I read yet again that the BNF are refusing to change treatment guidelines because treatment has to be based on scientific evidence.
How I so wish the BNF and their ilk would put forward the scientific evidence which supports the guidelines they CURRENTLY provide - because I have yet to find it - and that includes asking the BNF for it.
How on earth can they say that new guidelines can only be formulated on scientific evidence when the old guidelines don't have any scientific evidence?
The only scientific evidence they do have is that injections of b12 will reverse serum b12 levels quite easily (reticulocyte counts usually improve after 6 days) - who cares!
Oh, I know, the scientists who, for decades, have been mistaking this neurological condition for a haematological one.

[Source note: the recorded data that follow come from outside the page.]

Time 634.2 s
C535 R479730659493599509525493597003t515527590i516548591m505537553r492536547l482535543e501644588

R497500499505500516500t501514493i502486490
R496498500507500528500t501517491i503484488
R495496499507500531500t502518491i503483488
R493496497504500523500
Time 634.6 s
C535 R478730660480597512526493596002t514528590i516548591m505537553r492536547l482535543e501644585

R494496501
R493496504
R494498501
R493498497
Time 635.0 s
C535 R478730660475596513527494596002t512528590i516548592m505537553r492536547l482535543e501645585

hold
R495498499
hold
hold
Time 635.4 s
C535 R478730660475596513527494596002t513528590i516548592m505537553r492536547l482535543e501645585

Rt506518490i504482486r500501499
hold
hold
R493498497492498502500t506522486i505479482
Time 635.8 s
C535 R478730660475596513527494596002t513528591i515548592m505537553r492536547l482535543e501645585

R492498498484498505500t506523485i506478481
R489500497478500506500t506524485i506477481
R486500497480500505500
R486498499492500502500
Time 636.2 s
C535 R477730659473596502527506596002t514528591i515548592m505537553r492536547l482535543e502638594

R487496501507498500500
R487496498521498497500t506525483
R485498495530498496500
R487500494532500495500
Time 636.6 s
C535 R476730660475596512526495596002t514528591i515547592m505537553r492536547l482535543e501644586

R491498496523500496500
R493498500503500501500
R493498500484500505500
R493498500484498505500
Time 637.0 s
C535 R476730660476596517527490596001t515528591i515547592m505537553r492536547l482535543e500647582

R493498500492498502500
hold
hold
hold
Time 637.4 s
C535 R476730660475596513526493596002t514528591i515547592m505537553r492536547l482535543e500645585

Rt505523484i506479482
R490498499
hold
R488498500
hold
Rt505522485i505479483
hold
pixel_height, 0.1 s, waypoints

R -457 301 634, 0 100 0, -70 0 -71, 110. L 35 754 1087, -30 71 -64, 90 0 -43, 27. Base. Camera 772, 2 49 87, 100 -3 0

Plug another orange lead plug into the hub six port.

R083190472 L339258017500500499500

I think also that I would like to come out and say a word in defence of doctors here - If you go onto the BMJ Vitamin b12 Hunt article and check out the CME section - although it only shows a few comments made by doctors, the roll on and roll off, you can clearly see that many doctors are now starting to 'get it.' But the one thing they are asking for is clearer instruction on how to treat in primary care.
What appears to be happening is that although bodies such as NICE, BNF, NEQAS etc have had this information thrust under their noses (unless they've been living under a rock for the past 3 months) they are still sticking with their abstention from responsibility pose.
In short they are leaving doctors with the sticky end!